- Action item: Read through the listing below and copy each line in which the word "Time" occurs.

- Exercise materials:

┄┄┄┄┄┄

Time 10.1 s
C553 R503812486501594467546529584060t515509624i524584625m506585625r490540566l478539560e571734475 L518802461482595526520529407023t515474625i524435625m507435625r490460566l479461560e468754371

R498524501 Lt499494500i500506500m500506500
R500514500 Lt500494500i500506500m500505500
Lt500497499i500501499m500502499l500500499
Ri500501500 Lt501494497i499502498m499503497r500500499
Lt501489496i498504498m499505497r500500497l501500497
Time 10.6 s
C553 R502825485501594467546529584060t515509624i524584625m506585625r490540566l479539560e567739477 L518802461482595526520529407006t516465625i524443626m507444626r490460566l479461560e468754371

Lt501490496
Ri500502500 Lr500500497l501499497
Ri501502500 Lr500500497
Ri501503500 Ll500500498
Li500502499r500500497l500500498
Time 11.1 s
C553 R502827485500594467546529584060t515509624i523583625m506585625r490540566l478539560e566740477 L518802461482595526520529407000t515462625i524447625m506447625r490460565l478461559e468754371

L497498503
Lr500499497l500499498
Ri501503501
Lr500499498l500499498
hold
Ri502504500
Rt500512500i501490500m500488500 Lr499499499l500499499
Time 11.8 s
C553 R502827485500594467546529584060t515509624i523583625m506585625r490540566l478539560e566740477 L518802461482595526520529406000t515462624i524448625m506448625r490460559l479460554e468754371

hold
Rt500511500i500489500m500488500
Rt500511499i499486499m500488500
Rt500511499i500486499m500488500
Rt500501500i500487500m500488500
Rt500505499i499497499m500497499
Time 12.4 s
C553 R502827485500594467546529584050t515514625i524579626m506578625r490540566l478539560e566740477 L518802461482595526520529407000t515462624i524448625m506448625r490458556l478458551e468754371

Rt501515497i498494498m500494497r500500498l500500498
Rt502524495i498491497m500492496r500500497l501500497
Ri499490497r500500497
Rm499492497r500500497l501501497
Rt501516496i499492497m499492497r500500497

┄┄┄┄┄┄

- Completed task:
Time 10.1 s
Time 10.6 s
Time 11.1 s
Time 11.8 s
Time 12.4 s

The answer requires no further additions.